A 69 year old male client has $100,000 from a qualified retirement plan that they want protected from any downside risk. The client will soon have to start taking “Required Minimum Distributions” (RMDs) at age 70 1/2
If he puts directly into the market, he will have to take money out to satisfy RMDs regardless of market return. Therefore if the market falls 30% one year, he will have to pull money out of down market, thereby substantially lower his gains.
If he puts the money into a FIA, the company buys futures in the market with that money, pooled with several million others. The carrier charges a .9% spread (I’ll explain later). The carrier invests the futures into the S&P 500. If the client’s purchase date was 12/10/2018 and at his anniversary date the S&P 500 has gained 17%, the carrier will credit the clients account 16.1% (17% realized gain- .9% spread). If the market crashes 10%, the clients basis is protected , and he loses nothing.
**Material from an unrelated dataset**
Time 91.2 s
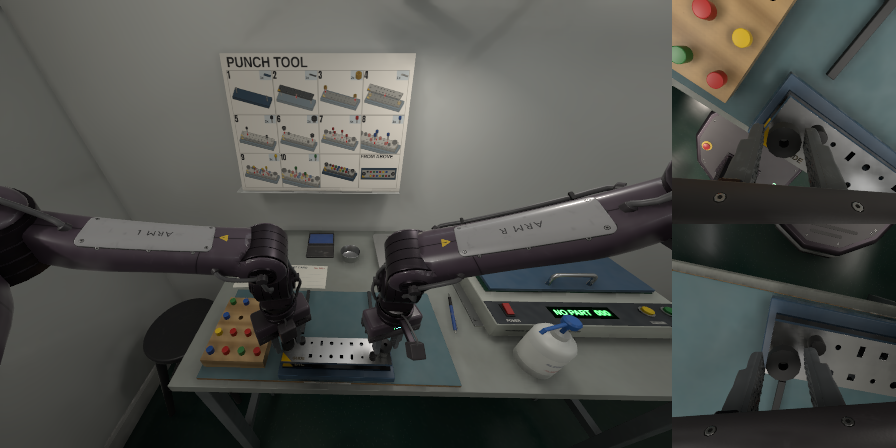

When someone is forced to pull money out of qualified retirement accounts, the FIA makes great sense. If a FIA has an income rider of 5.5%, they get 5.5% of the base for life no matter what the market is returning…. AND this will satisfy their required minimum distributions
Here are a few questions to ask yourself:
- have a retirement plan in place, but want to add balance to the mix
- need your earnings to never fall below zero
- want growth potential, coupled with principal protection from market loss
- seek a guaranteed minimum rate of return that never varies, regardless of market swing
- seek an annuity where the insurance company assumes the risk
…then an FIA might be right for you.
A financial professional with Laurel Insurance Partners is a great resource to help you decide if you should add a FIA to your portfolio. Give us a call today to find out how we can help you.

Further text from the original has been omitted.